- Awarded for: Outstanding achievements in signal processing
- Presented by: Institute of Electrical and Electronics Engineers
- First award: 1997
- Website: IEEE Jack S. Kilby Signal Processing Medal

= IEEE Jack S. Kilby Signal Processing Medal =

The IEEE Jack S. Kilby Signal Processing Medal is presented "for outstanding achievements in signal processing" theory, technology or commerce.

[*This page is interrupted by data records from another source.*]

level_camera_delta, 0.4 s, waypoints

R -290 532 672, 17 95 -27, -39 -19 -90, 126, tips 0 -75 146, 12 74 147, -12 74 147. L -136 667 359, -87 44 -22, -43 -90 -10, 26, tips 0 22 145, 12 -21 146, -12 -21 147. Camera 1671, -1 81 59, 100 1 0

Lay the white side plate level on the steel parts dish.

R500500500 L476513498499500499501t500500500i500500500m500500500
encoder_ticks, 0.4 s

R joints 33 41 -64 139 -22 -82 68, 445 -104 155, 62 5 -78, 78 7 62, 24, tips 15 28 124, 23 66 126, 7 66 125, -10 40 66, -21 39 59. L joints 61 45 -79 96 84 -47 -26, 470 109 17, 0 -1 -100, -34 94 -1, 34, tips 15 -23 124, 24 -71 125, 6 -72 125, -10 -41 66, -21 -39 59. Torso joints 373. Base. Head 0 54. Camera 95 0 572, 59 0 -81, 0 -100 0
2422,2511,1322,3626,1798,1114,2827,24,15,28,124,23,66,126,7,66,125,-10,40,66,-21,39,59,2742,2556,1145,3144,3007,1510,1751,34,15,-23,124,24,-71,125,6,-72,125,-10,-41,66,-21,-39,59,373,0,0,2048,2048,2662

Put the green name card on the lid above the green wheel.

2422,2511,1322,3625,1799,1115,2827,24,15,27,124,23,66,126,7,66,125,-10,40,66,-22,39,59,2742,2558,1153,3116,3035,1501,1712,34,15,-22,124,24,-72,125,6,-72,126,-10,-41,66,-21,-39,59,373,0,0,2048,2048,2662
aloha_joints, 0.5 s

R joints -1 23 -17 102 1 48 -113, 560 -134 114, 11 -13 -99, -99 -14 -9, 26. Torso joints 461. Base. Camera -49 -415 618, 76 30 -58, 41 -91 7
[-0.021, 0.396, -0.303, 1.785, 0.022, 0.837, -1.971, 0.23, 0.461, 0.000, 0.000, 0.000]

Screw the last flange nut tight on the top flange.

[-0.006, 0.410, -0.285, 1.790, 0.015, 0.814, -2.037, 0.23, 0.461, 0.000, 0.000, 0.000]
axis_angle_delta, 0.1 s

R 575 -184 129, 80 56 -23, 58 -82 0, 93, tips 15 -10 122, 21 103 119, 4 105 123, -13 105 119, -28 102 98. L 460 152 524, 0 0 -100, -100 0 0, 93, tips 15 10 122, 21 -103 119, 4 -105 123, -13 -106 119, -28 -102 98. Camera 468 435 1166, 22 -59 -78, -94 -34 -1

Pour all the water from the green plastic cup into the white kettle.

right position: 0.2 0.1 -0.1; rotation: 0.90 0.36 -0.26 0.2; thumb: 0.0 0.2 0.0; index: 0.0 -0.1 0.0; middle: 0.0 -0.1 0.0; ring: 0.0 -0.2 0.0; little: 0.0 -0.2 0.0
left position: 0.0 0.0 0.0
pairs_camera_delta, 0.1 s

The recipients of this award will receive a gold medal, together with a replica in bronze, a certificate and an honorarium.

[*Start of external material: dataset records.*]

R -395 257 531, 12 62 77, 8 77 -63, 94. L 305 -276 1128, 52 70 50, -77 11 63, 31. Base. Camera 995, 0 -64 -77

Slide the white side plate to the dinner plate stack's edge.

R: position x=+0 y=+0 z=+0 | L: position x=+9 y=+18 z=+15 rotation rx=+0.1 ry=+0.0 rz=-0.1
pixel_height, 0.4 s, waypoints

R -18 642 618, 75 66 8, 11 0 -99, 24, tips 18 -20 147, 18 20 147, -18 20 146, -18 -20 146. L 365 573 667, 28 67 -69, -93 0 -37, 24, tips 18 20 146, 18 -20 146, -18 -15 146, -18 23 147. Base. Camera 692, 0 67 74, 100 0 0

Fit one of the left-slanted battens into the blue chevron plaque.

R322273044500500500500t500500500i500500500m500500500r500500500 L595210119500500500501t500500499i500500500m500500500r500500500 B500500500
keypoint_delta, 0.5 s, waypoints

The award was established in 1995 by the Institute of Electrical and Electronics Engineers (IEEE) and is sponsored by Texas Instruments Inc. It is named after Jack S. Kilby, whose innovation - like the co-invention of the integrated circuit - was fundamental for the signal processor and related digital signal processing development. The award may be presented to an individual or a group up to three in number.

Nomination deadline: 1 July

Notification: Recipients are typically approved during the November IEEE Board of Directors meeting. Recipients and their nominators will be notified following the meeting. Then the nominators of unsuccessful candidates will be notified of the status of their nomination.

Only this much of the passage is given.